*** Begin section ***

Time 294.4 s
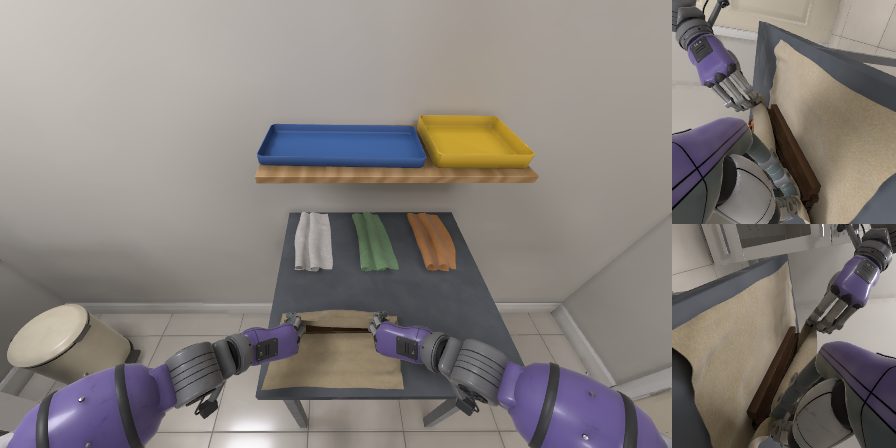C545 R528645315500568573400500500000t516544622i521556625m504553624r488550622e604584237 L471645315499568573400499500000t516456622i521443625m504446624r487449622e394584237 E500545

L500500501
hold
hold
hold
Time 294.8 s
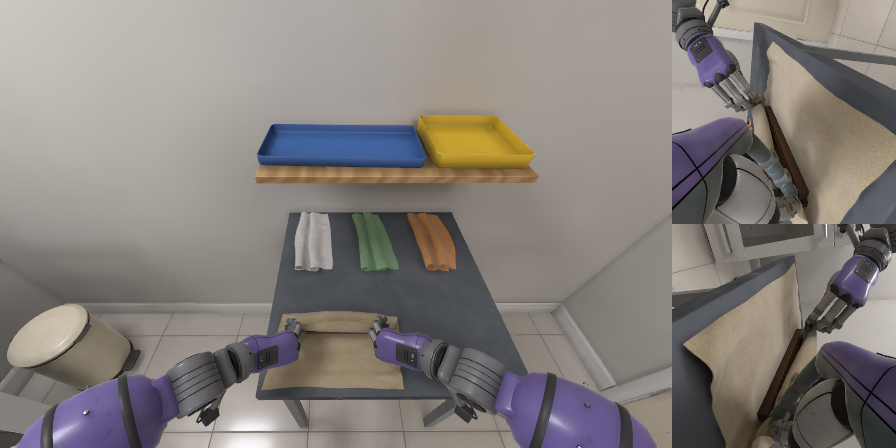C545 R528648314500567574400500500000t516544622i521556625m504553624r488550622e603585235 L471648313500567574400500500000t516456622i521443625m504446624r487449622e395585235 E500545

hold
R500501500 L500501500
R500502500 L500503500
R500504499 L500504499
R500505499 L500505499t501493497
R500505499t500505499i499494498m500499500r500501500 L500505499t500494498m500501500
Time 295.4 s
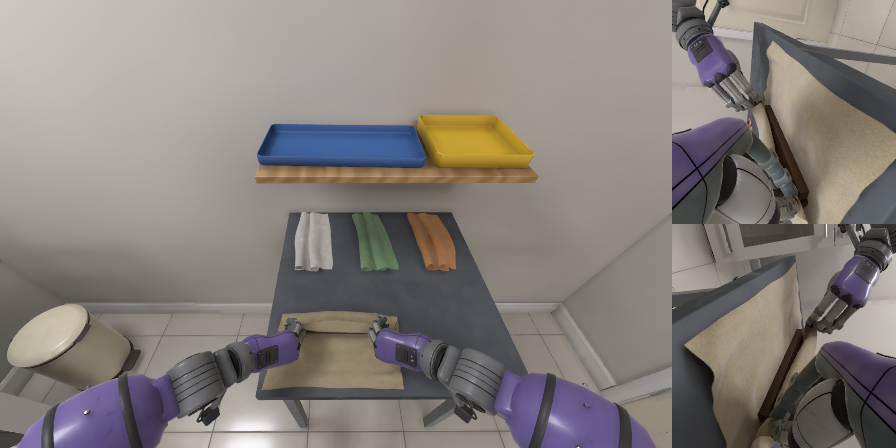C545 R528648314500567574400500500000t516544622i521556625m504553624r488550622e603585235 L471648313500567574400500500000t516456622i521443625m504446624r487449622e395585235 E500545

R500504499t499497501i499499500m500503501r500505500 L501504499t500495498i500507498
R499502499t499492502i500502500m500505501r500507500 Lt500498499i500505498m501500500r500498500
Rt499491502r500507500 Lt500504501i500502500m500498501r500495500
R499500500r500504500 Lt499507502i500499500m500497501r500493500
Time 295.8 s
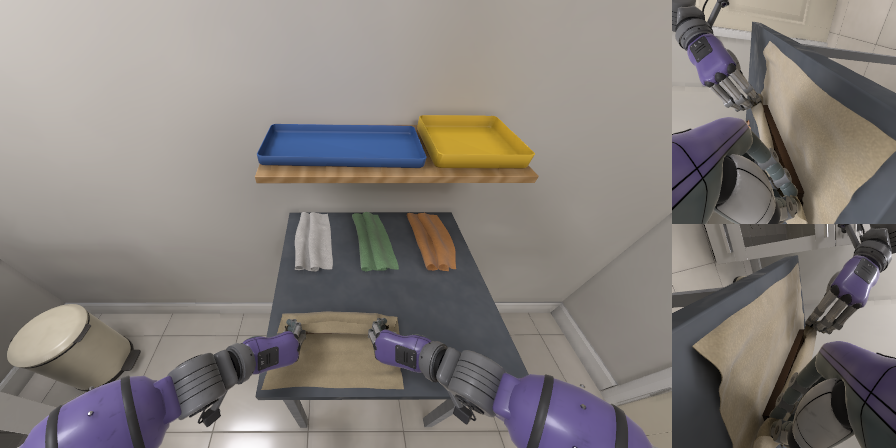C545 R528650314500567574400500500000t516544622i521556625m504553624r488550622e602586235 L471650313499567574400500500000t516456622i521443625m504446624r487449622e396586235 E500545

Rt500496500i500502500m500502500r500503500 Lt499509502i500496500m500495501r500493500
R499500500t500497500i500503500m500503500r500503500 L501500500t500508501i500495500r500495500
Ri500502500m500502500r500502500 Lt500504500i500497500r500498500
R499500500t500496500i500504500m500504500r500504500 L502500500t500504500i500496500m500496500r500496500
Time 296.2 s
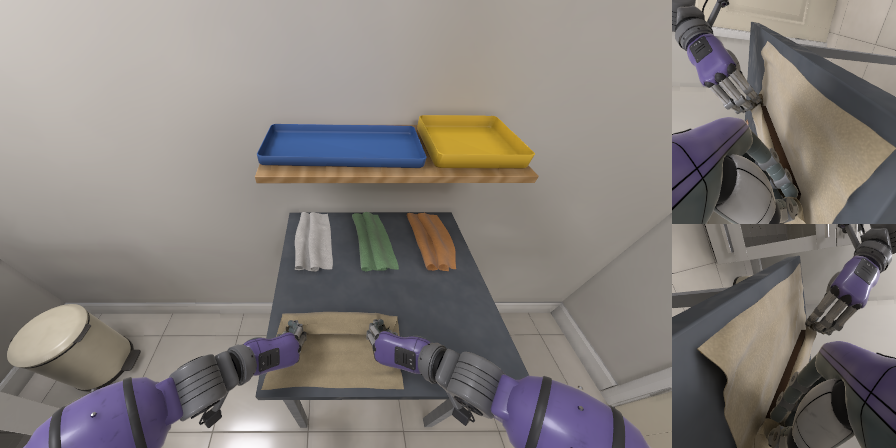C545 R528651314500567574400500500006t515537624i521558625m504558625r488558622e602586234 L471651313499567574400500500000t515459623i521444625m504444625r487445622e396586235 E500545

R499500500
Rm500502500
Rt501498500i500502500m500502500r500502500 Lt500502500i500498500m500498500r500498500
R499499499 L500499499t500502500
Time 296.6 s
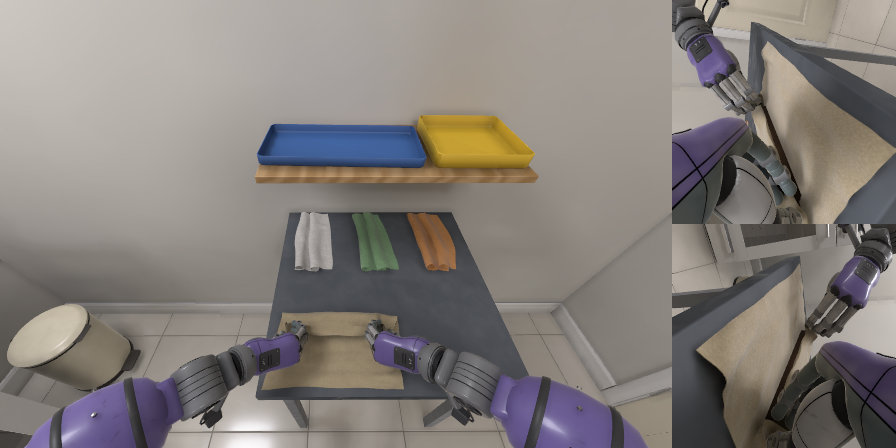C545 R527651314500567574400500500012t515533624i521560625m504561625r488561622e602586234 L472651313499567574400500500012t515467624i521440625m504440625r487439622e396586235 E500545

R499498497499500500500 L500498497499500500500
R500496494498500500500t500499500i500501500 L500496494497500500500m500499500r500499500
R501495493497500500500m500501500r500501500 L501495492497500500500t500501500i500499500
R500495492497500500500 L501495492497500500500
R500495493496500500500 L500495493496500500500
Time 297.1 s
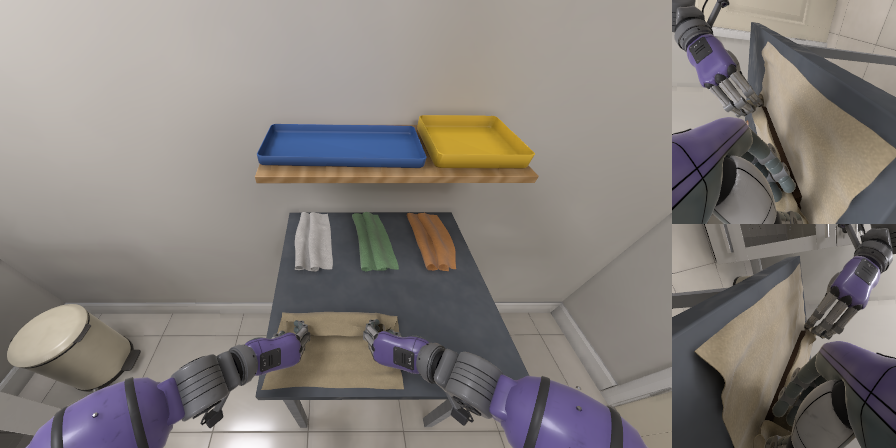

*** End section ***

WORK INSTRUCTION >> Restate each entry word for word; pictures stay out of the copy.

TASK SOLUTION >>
Time 294.4 s
C545 R528645315500568573400500500000t516544622i521556625m504553624r488550622e604584237 L471645315499568573400499500000t516456622i521443625m504446624r487449622e394584237 E500545

L500500501
hold
hold
hold
Time 294.8 s
C545 R528648314500567574400500500000t516544622i521556625m504553624r488550622e603585235 L471648313500567574400500500000t516456622i521443625m504446624r487449622e395585235 E500545

hold
R500501500 L500501500
R500502500 L500503500
R500504499 L500504499
R500505499 L500505499t501493497
R500505499t500505499i499494498m500499500r500501500 L500505499t500494498m500501500
Time 295.4 s
C545 R528648314500567574400500500000t516544622i521556625m504553624r488550622e603585235 L471648313500567574400500500000t516456622i521443625m504446624r487449622e395585235 E500545

R500504499t499497501i499499500m500503501r500505500 L501504499t500495498i500507498
R499502499t499492502i500502500m500505501r500507500 Lt500498499i500505498m501500500r500498500
Rt499491502r500507500 Lt500504501i500502500m500498501r500495500
R499500500r500504500 Lt499507502i500499500m500497501r500493500
Time 295.8 s
C545 R528650314500567574400500500000t516544622i521556625m504553624r488550622e602586235 L471650313499567574400500500000t516456622i521443625m504446624r487449622e396586235 E500545

Rt500496500i500502500m500502500r500503500 Lt499509502i500496500m500495501r500493500
R499500500t500497500i500503500m500503500r500503500 L501500500t500508501i500495500r500495500
Ri500502500m500502500r500502500 Lt500504500i500497500r500498500
R499500500t500496500i500504500m500504500r500504500 L502500500t500504500i500496500m500496500r500496500
Time 296.2 s
C545 R528651314500567574400500500006t515537624i521558625m504558625r488558622e602586234 L471651313499567574400500500000t515459623i521444625m504444625r487445622e396586235 E500545

R499500500
Rm500502500
Rt501498500i500502500m500502500r500502500 Lt500502500i500498500m500498500r500498500
R499499499 L500499499t500502500
Time 296.6 s
C545 R527651314500567574400500500012t515533624i521560625m504561625r488561622e602586234 L472651313499567574400500500012t515467624i521440625m504440625r487439622e396586235 E500545

R499498497499500500500 L500498497499500500500
R500496494498500500500t500499500i500501500 L500496494497500500500m500499500r500499500
R501495493497500500500m500501500r500501500 L501495492497500500500t500501500i500499500
R500495492497500500500 L501495492497500500500
R500495493496500500500 L500495493496500500500
Time 297.1 s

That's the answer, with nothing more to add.